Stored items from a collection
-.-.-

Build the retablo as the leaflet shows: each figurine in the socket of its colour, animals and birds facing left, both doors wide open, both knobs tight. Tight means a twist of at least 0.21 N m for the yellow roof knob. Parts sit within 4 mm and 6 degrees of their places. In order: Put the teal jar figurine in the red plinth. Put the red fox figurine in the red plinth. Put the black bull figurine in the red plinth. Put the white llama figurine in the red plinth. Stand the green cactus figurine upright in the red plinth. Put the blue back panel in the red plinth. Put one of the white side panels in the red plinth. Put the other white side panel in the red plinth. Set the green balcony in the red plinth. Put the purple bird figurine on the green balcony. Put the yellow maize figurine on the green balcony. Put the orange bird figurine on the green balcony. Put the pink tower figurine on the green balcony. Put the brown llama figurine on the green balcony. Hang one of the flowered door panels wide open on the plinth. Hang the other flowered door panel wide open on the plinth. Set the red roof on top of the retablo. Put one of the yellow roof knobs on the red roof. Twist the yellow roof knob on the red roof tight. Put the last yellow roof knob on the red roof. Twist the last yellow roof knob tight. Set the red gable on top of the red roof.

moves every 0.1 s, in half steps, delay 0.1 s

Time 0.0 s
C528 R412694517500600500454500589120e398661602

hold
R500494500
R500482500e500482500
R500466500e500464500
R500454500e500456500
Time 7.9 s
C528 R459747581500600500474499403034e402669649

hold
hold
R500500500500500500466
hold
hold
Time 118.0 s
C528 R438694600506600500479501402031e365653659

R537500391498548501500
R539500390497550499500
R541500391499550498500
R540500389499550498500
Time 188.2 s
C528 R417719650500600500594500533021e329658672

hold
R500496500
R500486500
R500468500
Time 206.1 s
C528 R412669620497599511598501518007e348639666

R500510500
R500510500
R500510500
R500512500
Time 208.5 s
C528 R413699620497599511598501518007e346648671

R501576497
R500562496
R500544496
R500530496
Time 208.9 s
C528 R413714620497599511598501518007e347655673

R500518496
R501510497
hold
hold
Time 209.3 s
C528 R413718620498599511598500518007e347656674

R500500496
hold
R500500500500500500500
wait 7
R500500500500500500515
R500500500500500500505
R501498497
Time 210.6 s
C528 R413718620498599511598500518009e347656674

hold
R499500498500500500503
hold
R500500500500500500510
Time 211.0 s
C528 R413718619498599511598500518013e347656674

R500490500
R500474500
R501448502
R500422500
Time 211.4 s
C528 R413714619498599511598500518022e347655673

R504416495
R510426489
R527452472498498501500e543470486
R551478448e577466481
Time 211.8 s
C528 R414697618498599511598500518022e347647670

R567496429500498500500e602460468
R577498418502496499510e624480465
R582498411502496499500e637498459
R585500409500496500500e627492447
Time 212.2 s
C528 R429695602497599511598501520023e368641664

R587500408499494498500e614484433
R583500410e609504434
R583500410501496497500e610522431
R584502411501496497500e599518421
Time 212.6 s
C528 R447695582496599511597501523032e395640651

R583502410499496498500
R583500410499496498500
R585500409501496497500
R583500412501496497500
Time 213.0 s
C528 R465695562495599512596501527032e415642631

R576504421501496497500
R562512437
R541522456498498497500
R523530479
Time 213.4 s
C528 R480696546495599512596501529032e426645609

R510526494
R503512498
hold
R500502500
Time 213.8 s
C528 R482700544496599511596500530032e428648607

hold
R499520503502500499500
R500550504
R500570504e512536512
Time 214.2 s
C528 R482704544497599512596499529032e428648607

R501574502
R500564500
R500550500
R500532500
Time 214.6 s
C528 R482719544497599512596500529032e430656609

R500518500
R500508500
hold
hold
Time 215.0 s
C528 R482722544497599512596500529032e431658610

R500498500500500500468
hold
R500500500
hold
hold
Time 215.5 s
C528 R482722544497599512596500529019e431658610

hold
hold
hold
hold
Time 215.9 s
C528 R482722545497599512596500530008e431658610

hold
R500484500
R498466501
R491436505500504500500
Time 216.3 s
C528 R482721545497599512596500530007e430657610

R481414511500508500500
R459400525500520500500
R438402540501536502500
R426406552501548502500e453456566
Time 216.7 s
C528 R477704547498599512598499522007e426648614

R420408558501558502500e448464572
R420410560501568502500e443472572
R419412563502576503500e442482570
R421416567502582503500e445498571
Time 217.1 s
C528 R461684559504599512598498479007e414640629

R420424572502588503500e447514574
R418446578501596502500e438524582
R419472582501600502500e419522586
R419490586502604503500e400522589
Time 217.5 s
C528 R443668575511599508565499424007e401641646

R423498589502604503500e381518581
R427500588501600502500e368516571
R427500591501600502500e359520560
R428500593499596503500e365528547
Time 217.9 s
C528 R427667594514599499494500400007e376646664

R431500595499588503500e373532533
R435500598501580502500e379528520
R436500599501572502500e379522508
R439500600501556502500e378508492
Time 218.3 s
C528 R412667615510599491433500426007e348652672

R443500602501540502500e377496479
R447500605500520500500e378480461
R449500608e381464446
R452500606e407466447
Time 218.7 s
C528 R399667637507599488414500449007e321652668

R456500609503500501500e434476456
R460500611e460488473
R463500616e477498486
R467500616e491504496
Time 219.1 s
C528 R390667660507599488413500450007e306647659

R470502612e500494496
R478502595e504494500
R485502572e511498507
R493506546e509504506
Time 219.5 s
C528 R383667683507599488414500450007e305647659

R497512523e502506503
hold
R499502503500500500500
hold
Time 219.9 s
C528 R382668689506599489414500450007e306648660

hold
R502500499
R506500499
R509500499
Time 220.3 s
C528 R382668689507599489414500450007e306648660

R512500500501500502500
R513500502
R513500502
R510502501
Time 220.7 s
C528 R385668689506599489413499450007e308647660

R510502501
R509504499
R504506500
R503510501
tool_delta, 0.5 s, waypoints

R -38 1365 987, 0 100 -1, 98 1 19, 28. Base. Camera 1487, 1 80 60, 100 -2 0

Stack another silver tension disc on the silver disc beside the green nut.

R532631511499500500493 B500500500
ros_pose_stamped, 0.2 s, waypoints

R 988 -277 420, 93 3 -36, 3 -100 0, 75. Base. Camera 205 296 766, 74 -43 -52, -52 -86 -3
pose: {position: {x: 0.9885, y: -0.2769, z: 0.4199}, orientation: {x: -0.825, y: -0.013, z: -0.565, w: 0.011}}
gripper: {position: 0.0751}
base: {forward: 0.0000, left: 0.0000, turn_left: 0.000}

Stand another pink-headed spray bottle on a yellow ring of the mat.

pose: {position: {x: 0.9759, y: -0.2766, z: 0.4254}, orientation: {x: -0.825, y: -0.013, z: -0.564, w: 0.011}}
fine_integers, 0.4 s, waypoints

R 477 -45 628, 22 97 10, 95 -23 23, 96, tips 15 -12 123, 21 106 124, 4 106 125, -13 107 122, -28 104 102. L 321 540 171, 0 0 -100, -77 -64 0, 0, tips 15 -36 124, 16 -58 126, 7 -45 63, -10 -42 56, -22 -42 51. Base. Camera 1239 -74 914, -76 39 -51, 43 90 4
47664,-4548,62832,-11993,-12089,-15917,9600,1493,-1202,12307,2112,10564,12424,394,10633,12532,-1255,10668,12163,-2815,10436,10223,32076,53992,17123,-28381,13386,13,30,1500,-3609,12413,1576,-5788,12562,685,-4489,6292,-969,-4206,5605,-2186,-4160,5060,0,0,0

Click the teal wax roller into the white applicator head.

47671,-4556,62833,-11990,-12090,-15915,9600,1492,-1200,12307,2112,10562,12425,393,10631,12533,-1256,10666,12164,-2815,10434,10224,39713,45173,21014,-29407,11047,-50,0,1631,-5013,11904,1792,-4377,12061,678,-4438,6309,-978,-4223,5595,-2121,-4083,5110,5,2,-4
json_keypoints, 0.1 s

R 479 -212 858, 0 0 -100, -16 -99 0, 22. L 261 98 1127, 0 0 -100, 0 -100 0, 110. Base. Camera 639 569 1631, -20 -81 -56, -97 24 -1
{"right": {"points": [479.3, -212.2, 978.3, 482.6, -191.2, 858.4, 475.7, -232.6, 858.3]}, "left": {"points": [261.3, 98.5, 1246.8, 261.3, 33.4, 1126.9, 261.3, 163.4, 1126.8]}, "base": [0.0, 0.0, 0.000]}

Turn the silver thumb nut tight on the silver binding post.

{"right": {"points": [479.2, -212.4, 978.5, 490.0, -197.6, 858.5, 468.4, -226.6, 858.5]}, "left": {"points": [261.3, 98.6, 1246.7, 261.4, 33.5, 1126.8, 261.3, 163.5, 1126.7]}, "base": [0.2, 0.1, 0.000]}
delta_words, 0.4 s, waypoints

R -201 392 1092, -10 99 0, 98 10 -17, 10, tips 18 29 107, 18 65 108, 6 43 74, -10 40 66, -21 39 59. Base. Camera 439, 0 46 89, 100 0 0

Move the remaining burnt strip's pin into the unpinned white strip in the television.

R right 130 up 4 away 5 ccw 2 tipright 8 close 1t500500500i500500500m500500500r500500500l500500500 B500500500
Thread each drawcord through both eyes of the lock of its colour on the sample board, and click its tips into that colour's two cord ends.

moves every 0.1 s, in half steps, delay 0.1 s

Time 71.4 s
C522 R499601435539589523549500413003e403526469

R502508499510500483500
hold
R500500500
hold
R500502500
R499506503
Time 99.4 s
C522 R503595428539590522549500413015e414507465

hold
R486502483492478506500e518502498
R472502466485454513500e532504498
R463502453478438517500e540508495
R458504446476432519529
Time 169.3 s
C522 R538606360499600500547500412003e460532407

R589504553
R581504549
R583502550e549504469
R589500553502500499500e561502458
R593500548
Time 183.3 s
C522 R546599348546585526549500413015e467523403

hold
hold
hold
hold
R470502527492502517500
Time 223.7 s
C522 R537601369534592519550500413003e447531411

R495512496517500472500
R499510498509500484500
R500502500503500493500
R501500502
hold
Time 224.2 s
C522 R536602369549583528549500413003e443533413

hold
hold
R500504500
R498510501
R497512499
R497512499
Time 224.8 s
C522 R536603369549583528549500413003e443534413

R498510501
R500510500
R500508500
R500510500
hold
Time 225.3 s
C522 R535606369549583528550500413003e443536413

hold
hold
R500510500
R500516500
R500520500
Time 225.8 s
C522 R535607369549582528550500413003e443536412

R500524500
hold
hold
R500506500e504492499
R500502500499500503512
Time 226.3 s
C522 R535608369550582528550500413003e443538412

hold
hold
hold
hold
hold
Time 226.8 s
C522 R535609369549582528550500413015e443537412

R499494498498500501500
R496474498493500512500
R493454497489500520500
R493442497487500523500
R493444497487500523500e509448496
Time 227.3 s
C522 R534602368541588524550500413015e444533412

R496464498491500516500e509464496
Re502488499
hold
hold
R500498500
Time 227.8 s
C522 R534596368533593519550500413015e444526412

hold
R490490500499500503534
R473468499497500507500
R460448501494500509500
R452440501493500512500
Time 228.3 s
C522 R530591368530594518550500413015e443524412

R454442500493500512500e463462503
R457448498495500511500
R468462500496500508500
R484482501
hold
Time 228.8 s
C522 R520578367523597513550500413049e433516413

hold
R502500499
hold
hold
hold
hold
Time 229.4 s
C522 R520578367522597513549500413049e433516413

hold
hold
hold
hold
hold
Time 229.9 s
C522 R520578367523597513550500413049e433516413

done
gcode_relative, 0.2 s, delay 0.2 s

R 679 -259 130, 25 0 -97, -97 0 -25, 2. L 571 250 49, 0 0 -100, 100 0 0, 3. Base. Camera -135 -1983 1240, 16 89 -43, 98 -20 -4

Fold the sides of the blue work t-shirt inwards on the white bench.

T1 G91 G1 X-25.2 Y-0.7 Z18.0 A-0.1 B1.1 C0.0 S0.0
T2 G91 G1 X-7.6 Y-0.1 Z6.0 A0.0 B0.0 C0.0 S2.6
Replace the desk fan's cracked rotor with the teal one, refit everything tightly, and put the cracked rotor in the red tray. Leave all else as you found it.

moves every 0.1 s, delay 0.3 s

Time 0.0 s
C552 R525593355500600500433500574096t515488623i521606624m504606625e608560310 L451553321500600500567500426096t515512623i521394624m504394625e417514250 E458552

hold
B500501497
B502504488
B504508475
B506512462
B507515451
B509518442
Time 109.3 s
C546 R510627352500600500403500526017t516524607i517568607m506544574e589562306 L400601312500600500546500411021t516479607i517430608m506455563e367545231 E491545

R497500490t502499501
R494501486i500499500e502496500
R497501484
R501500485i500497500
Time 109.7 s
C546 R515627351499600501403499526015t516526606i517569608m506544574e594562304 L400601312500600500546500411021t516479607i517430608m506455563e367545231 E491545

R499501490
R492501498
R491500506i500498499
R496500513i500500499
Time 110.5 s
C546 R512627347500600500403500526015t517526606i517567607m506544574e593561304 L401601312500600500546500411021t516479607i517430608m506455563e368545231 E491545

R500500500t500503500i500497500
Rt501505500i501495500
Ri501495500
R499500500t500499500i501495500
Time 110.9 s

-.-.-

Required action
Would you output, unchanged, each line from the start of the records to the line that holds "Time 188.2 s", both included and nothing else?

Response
Build the retablo as the leaflet shows: each figurine in the socket of its colour, animals and birds facing left, both doors wide open, both knobs tight. Tight means a twist of at least 0.21 N m for the yellow roof knob. Parts sit within 4 mm and 6 degrees of their places. In order: Put the teal jar figurine in the red plinth. Put the red fox figurine in the red plinth. Put the black bull figurine in the red plinth. Put the white llama figurine in the red plinth. Stand the green cactus figurine upright in the red plinth. Put the blue back panel in the red plinth. Put one of the white side panels in the red plinth. Put the other white side panel in the red plinth. Set the green balcony in the red plinth. Put the purple bird figurine on the green balcony. Put the yellow maize figurine on the green balcony. Put the orange bird figurine on the green balcony. Put the pink tower figurine on the green balcony. Put the brown llama figurine on the green balcony. Hang one of the flowered door panels wide open on the plinth. Hang the other flowered door panel wide open on the plinth. Set the red roof on top of the retablo. Put one of the yellow roof knobs on the red roof. Twist the yellow roof knob on the red roof tight. Put the last yellow roof knob on the red roof. Twist the last yellow roof knob tight. Set the red gable on top of the red roof.

moves every 0.1 s, in half steps, delay 0.1 s

Time 0.0 s
C528 R412694517500600500454500589120e398661602

hold
R500494500
R500482500e500482500
R500466500e500464500
R500454500e500456500
Time 7.9 s
C528 R459747581500600500474499403034e402669649

hold
hold
R500500500500500500466
hold
hold
Time 118.0 s
C528 R438694600506600500479501402031e365653659

R537500391498548501500
R539500390497550499500
R541500391499550498500
R540500389499550498500
Time 188.2 s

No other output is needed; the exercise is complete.